Both FutureEUAqua and AquaIMPACT centre on genetic improvement of farmed fish, with AquaIMPACT explicitly targeting genomic innovations for Atlantic salmon, rainbow trout, gilthead seabream, and European seabass.
BENCHMARK GENETICS NORWAY AS
Norwegian commercial salmon genetics company providing selective breeding programmes and genomic expertise for European aquaculture research consortia.
Their core work
Benchmark Genetics Norway AS is a private aquaculture genetics company based in Bergen, operating under the salmobreed.no brand — one of Norway's leading salmon selective breeding programmes. Their core work is designing and delivering genetically superior broodstock to fish farmers, using genomic selection tools to improve traits such as growth rate, disease resistance, feed conversion, and product quality across Atlantic salmon and other farmed species. In EU research projects, they contribute industry-side expertise: real-world breeding data, commercial production system knowledge, and a direct channel to apply genomic and nutritional innovations at commercial scale. They sit at the intersection of applied genetics, aquaculture operations, and digital farm management.
What they specialise in
FutureEUAqua (€352,656) addressed climate-resilient organic and conventional European aquaculture, covering welfare, feeding, packaging, and IoT-enabled production monitoring.
AquaIMPACT combined genomic and nutritional innovations to improve feed efficiency in farmed fish, reflecting BGN's industry role in translating research into commercial feeding programmes.
FutureEUAqua included IoT and smart-software as listed keywords, indicating early-stage engagement with digital farm monitoring as a complement to biological expertise.

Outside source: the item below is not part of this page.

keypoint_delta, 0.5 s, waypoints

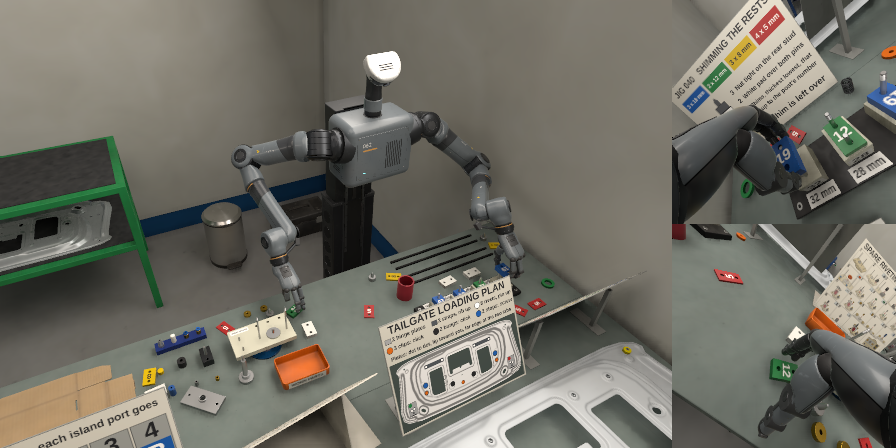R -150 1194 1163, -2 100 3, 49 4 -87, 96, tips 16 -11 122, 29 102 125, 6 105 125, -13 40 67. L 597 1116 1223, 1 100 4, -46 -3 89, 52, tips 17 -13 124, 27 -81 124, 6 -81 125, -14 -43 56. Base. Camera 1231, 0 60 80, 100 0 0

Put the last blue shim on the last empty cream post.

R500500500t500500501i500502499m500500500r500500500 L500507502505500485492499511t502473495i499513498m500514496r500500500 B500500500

How they've shifted over time
In their first H2020 engagement (FutureEUAqua, 2018), BGN operated across a broad sustainable aquaculture agenda — covering production systems, IoT, welfare, feeding, socioeconomy, and packaging — essentially contributing to a wide-scope platform project. By 2019 (AquaIMPACT), their involvement narrowed to a sharper, more technically specific focus: genomics, fish nutrition, and the commercial development of genetically superior broodstock across multiple Mediterranean and Atlantic species. The shift is a classic industry partner arc: from general sector participation toward targeted genetic and molecular tools where their proprietary breeding data and commercial operations add the most value.

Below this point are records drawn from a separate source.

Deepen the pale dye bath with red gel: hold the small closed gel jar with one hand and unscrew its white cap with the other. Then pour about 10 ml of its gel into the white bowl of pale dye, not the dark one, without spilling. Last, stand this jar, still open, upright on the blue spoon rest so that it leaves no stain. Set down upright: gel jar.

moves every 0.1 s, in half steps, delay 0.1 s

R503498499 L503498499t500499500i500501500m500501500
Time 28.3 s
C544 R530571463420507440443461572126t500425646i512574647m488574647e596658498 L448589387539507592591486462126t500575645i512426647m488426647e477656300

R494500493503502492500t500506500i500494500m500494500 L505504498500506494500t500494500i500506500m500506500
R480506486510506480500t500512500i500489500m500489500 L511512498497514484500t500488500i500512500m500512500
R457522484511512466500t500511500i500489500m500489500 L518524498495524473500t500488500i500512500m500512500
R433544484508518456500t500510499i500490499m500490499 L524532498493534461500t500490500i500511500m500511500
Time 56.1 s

BGN is moving deeper into precision genomics and multi-species breeding, positioning itself as an industry anchor for consortia that need validated commercial broodstock data alongside academic genomic research.
How they like to work
BGN participates exclusively as a consortium partner — they have never led an H2020 project — which reflects their role as an industry knowledge-holder rather than a research coordinator. Despite a small project footprint (2 projects), they have accumulated 53 unique consortium partners across 15 countries, suggesting they join large, multi-partner Innovation Actions where their commercial breeding data and salmon industry access are the primary contribution. This makes them a high-value but selective collaborator: they bring real-world fish farm access and proprietary genetic databases that few academic partners can replicate.

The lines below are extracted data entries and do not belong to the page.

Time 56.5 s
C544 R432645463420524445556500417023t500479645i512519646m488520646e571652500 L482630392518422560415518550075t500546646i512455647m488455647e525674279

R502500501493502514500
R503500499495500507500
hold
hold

BGN has worked with 53 distinct partners across 15 countries despite only two projects, indicating they joined broad European aquaculture consortia with wide geographic spread. Their network likely spans Nordic aquaculture nations (Norway, Scotland, Denmark), Southern European sea bass and sea bream producers (Greece, Spain, Italy), and leading marine research institutes.
What sets them apart
BGN is one of very few private genetics companies in Norway with direct H2020 project experience — most European aquaculture genetics IP sits inside large breeding companies that rarely open their data to research consortia. Their participation under the salmobreed.no brand gives them credibility with both Norwegian salmon producers and Southern European sea bream/sea bass farmers, making them unusually useful for pan-European multi-species aquaculture projects. For a consortium that needs commercial validation of genomic tools in live breeding programmes, BGN offers something most universities cannot: access to operational selective breeding pipelines at commercial scale.
Highlights from their portfolio
- FutureEUAquaThe larger of the two projects (€352,656 to BGN alone) and the broadest in scope, covering climate resilience, organic aquaculture, IoT, and welfare across the full European aquaculture value chain — BGN's highest-value EU engagement on record.
- AquaIMPACTDirectly aligns with BGN's core commercial competency — genomic selection for superior farmed fish — spanning four commercially important species and linking genetic improvement to nutritional innovation and profitability metrics.